其实这是一个状压DP,dp[i][s]表示在第 i 列,在集合 s 中有方法数,那么怎么转移呢,这个还是挺简单的,就是判断第i+1列是不是比第 i 列都大于等于就ok了,
输入时先把行,转化成列,再计算,初始化就是第一列喽,假设什么组合都行。
代码如下:
暴力代码:
#pragma comment(linker, "/STACK:1024000000,1024000000")
#include <cstdio>
#include <string>
#include <cstdlib>
#include <cmath>
#include <iostream>
#include <cstring>
#include <set>
#include <queue>
#include <algorithm>
#include <vector>
#include <map>
#include <cctype>
#include <cmath>
#include <stack>
#define frer freopen("in.txt", "r", stdin)

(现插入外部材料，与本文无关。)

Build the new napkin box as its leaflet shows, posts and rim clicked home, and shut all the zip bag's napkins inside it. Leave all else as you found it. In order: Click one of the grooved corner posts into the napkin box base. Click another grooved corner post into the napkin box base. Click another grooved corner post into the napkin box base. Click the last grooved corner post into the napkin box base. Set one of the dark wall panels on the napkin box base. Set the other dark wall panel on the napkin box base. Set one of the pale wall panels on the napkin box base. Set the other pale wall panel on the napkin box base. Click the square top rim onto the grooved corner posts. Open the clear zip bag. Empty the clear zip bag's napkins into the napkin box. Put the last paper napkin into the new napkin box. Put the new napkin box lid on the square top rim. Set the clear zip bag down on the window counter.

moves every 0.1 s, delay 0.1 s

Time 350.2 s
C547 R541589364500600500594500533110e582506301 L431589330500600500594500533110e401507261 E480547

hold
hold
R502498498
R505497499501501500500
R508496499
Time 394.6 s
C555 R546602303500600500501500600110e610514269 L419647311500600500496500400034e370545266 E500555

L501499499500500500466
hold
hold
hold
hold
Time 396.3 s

#define frew freopen("out.txt", "w", stdout)
using namespace std;
typedef long long LL;
typedef pair<int, int> P;
const int INF = 0x3f3f3f3f;
const double inf = 0x3f3f3f3f3f3f;
const double PI = acos(-1.0);
const double eps = 1e-8;
const int maxn = 450 + 5;
const int mod = 1e9 + 7;
const char *mark = "+-*";
const int dr[] = {-1, 0, 1, 0};
const int dc[] = {0, 1, 0, -1};
int n, m;
const int mon[] = {0, 31, 28, 31, 30, 31, 30, 31, 31, 30, 31, 30, 31};
const int monn[] = {0, 31, 29, 31, 30, 31, 30, 31, 31, 30, 31, 30, 31};
inline int Min(int a, int b){ return a < b ? a : b; }
inline int Max(int a, int b){ return a > b ? a : b; }
inline LL Min(LL a, LL b){ return a < b ? a : b; }
inline LL Max(LL a, LL b){ return a > b ? a : b; }
inline bool is_in(int r, int c){
return r >= 0 && r < n && c >= 0 && c < m;
}
int w[10], h[10];
int ans = 0, cnt[10][10];
void dfs(int r, int c, int mx){
if(c > m){
++ans; return ;
}
int mm = Min(n, n-h[c]+r);
for(int i = Max(mx+1, cnt[r][c-1]); i <= mm; ++i){
cnt[r][c] = i;
if(r == h[c]) dfs(1, c+1, 0);
else dfs(r+1, c, i);
}
}
int main(){
int k;
while(scanf("%d", &k) == 1){
memset(h, 0, sizeof h);
m = 0;
for(int i = 1; i <= k; ++i){
int x;
scanf("%d", &x);
m = Max(m, x);
for(int j = 1; j <= x; ++j)
++h[j];
}
scanf("%d", &n);
ans = 0;
memset(cnt, 0, sizeof cnt);
dfs(1, 1, 0);
printf("%d\n", ans);
}
return 0;
}
状压DP代码:
#pragma comment(linker, "/STACK:1024000000,1024000000")
#include <cstdio>
#include <string>
#include <cstdlib>
#include <cmath>
#include <iostream>
#include <cstring>
#include <set>
#include <queue>
#include <algorithm>
#include <vector>
#include <map>
#include <cctype>
#include <cmath>
#include <stack>
#define frer freopen("in.txt", "r", stdin)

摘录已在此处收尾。